- Value-added measures partially level the playing field by controlling for many student characteristics. But if they don't fully adjust for all the factors that influence achievement and that consistently differ among classrooms, they may be distorted, or confounded (An estimate of a teacher’s effect is said to be confounded when her contribution cannot be separated from other factors outside of her control, namely the the students in her classroom.)
- Simple value-added models that control for just a few tests scores (or only one score) and no other variables produce measures that underestimate teachers with low-achieving students and overestimate teachers with high-achieving students.
- The evidence, while inconclusive, generally suggests that confounding is weak. But it would not be prudent to conclude that confounding is not a problem for all teachers. In particular, the evidence on comparing teachers across schools is limited.

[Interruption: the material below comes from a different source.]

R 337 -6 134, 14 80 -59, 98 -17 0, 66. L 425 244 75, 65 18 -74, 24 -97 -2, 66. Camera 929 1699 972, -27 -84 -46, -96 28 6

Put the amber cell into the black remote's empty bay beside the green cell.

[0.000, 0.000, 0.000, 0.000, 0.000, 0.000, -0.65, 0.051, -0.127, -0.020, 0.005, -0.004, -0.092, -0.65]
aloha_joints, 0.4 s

- Studies assess general patterns of confounding. They do not examine confounding for individual teachers, and they can't rule out the possibility that some teachers consistently teach students who are distinct enough to cause confounding.
- Value-added models often control for variables such as average prior achievement for a classroom or school, but this practice could introduce errors into value-added estimates.

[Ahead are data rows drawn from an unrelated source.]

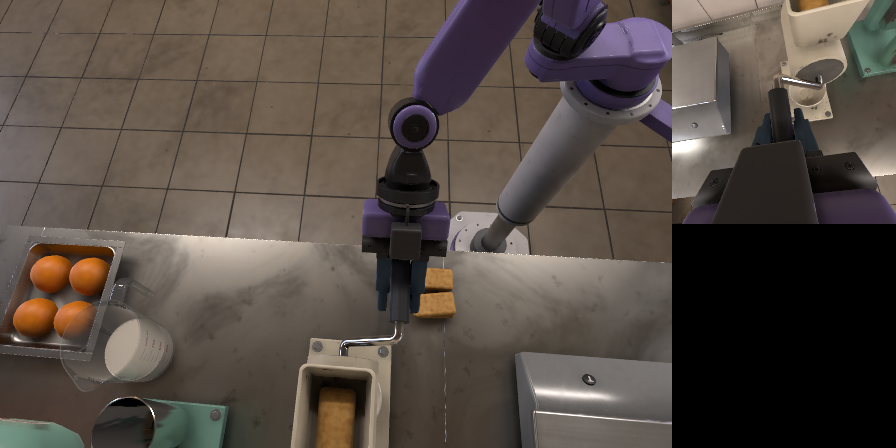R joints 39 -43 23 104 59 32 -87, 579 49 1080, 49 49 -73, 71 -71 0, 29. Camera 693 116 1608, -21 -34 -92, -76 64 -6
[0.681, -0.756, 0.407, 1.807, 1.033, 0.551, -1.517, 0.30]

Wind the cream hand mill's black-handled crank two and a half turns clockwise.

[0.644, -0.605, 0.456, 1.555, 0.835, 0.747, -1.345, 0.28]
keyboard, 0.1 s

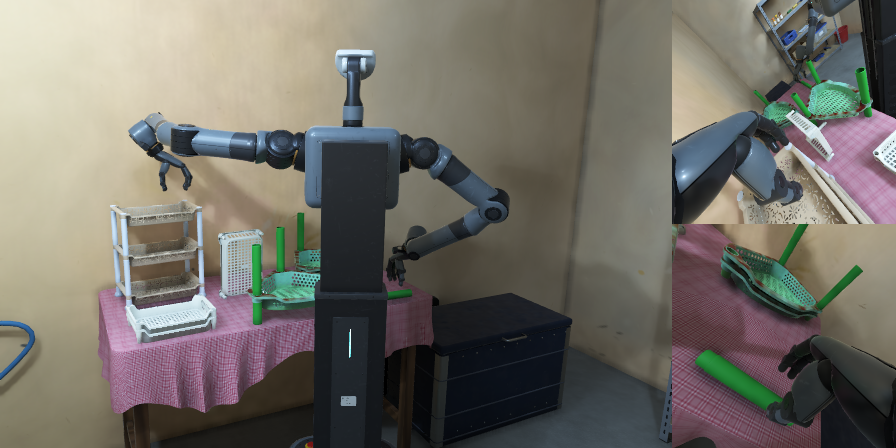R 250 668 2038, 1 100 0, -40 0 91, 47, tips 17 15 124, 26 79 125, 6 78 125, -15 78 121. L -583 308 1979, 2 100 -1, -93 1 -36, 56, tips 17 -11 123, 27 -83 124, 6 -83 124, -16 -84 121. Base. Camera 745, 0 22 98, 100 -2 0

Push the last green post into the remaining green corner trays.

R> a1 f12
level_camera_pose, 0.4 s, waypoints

- Confounding might lead school systems to draw erroneous conclusions about their teachers – conclusions that carry heavy costs to both teachers and society.
Value-added models have caught the interest of policymakers because, unlike using student tests scores for other means of accountability, they purport to "level the playing field." That is, they supposedly reflect only a teacher's effectiveness, not whether she teaches high- or low-income students, for instance, or students in accelerated or standard classes. Yet many people are concerned that teacher effects from value-added measures will be sensitive to the characteristics of her students. More specifically, they believe that teachers of low-income, minority, or special education students will have lower value-added scores than equally effective teachers who are teaching students outside these populations. Other people worry that the opposite might be true - that some value-added models might cause teachers of low-income, minority, or special education students to have higher value-added scores than equally effective teachers who work with higher-achieving, less risky populations.
In this brief, we discuss what is and is not known about how well value-added measures level the playing field for teachers by controlling for student characteristics. We first discuss the results of empirical explorations. We then address outstanding questions and the challenges to answering them with empirical data. Finally, we discuss the implications of these findings for teacher evaluations and the actions that may be based on them.